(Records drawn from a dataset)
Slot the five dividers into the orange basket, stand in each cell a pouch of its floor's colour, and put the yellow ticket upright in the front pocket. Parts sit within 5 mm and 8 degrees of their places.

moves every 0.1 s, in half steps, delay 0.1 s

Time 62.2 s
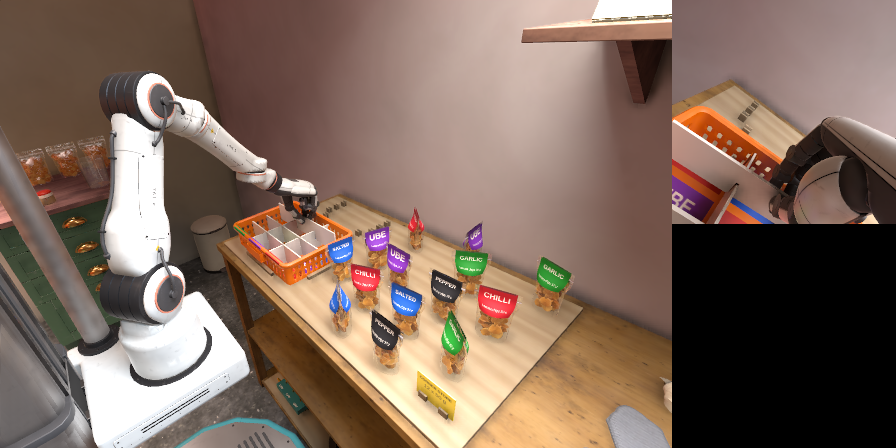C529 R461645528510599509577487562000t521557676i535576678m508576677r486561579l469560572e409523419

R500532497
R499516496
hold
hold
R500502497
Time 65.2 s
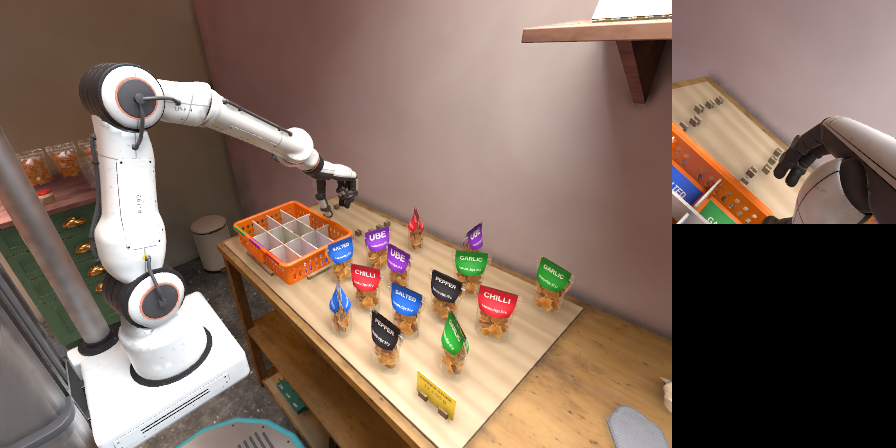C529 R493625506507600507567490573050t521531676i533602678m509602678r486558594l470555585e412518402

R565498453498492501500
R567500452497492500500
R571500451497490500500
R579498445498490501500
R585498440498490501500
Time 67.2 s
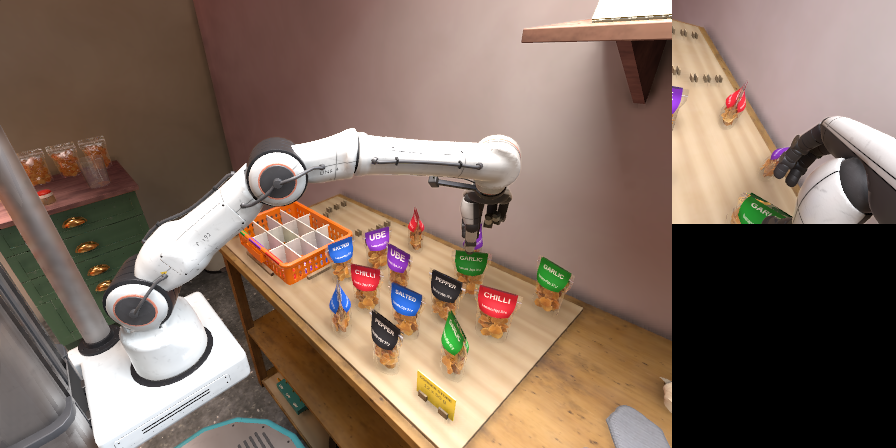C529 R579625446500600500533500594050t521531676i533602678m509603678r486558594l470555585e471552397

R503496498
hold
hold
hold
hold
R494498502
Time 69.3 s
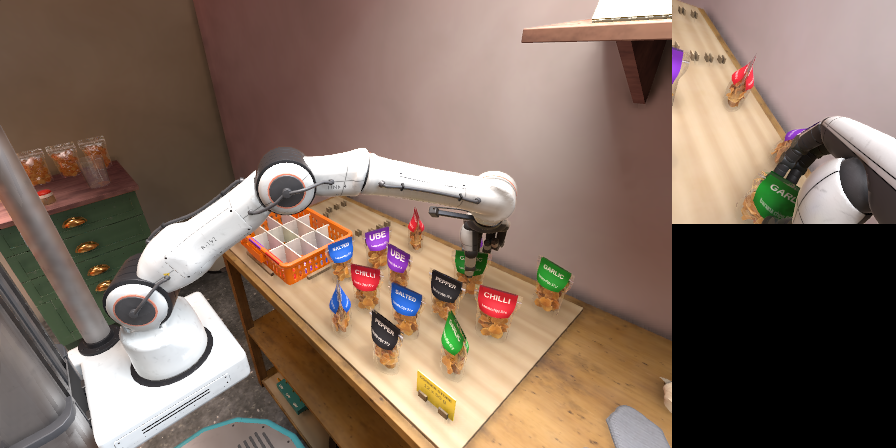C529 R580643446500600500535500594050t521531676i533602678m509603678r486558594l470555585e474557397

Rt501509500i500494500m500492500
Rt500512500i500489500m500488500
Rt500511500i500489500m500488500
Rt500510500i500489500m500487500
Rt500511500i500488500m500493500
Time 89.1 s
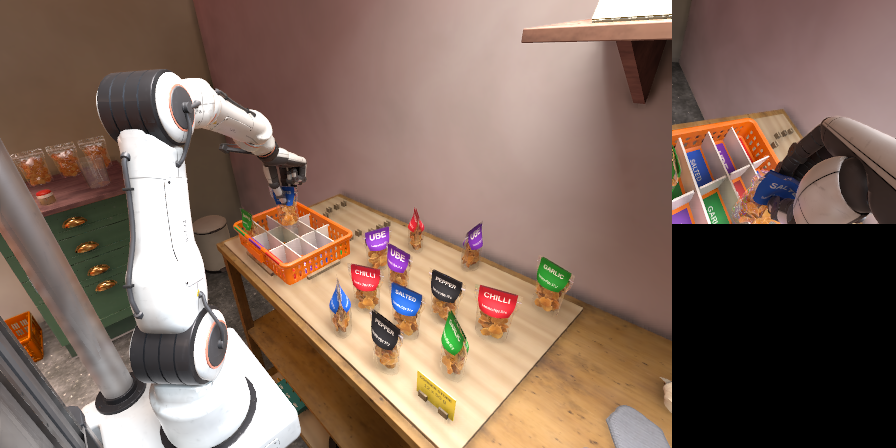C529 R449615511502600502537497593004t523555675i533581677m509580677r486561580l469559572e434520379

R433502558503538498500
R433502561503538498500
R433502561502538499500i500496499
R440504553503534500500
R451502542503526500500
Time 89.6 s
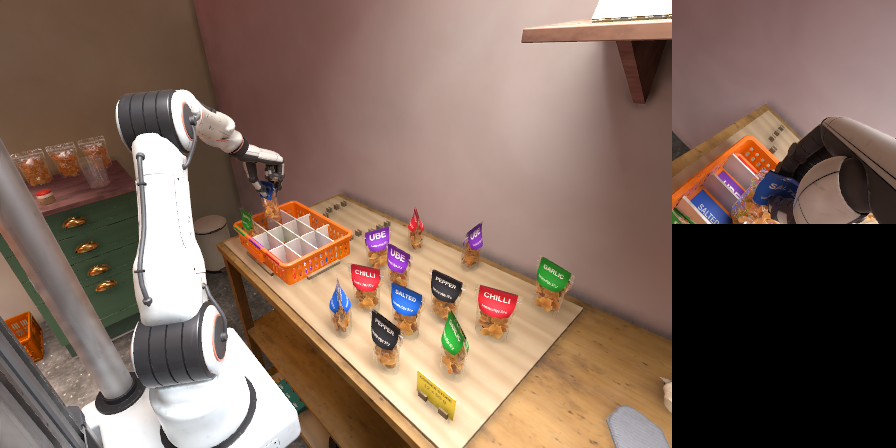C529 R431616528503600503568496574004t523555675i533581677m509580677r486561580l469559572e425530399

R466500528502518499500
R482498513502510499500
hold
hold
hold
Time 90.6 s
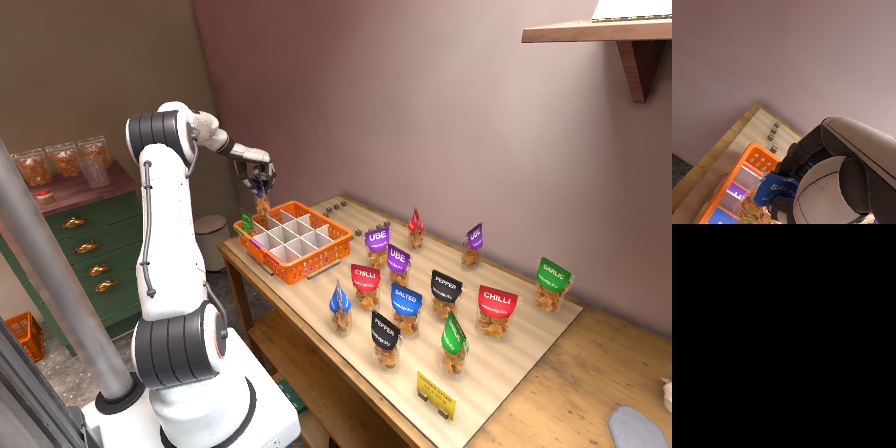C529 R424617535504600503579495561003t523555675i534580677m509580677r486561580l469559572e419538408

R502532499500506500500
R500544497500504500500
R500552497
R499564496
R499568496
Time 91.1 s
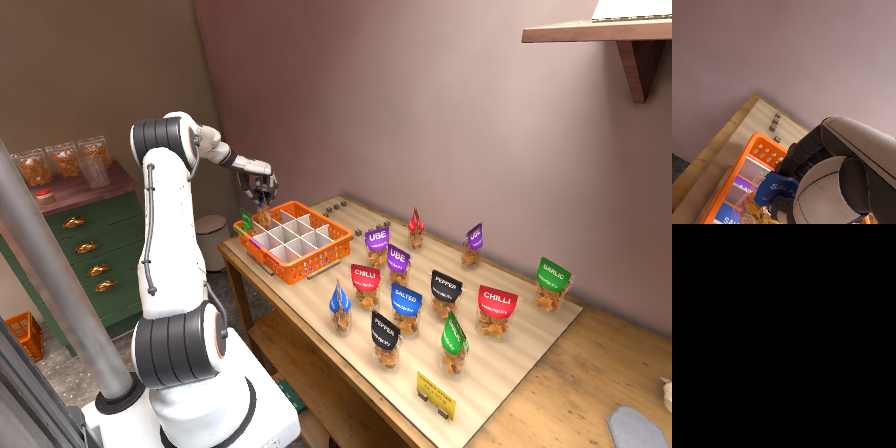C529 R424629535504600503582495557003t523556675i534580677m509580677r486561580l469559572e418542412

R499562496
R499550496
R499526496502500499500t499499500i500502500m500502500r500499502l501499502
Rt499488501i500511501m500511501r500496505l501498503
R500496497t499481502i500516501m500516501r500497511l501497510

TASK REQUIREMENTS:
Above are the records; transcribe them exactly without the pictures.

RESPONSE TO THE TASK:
Slot the five dividers into the orange basket, stand in each cell a pouch of its floor's colour, and put the yellow ticket upright in the front pocket. Parts sit within 5 mm and 8 degrees of their places.

moves every 0.1 s, in half steps, delay 0.1 s

Time 62.2 s
C529 R461645528510599509577487562000t521557676i535576678m508576677r486561579l469560572e409523419

R500532497
R499516496
hold
hold
R500502497
Time 65.2 s
C529 R493625506507600507567490573050t521531676i533602678m509602678r486558594l470555585e412518402

R565498453498492501500
R567500452497492500500
R571500451497490500500
R579498445498490501500
R585498440498490501500
Time 67.2 s
C529 R579625446500600500533500594050t521531676i533602678m509603678r486558594l470555585e471552397

R503496498
hold
hold
hold
hold
R494498502
Time 69.3 s
C529 R580643446500600500535500594050t521531676i533602678m509603678r486558594l470555585e474557397

Rt501509500i500494500m500492500
Rt500512500i500489500m500488500
Rt500511500i500489500m500488500
Rt500510500i500489500m500487500
Rt500511500i500488500m500493500
Time 89.1 s
C529 R449615511502600502537497593004t523555675i533581677m509580677r486561580l469559572e434520379

R433502558503538498500
R433502561503538498500
R433502561502538499500i500496499
R440504553503534500500
R451502542503526500500
Time 89.6 s
C529 R431616528503600503568496574004t523555675i533581677m509580677r486561580l469559572e425530399

R466500528502518499500
R482498513502510499500
hold
hold
hold
Time 90.6 s
C529 R424617535504600503579495561003t523555675i534580677m509580677r486561580l469559572e419538408

R502532499500506500500
R500544497500504500500
R500552497
R499564496
R499568496
Time 91.1 s
C529 R424629535504600503582495557003t523556675i534580677m509580677r486561580l469559572e418542412

R499562496
R499550496
R499526496502500499500t499499500i500502500m500502500r500499502l501499502
Rt499488501i500511501m500511501r500496505l501498503
R500496497t499481502i500516501m500516501r500497511l501497510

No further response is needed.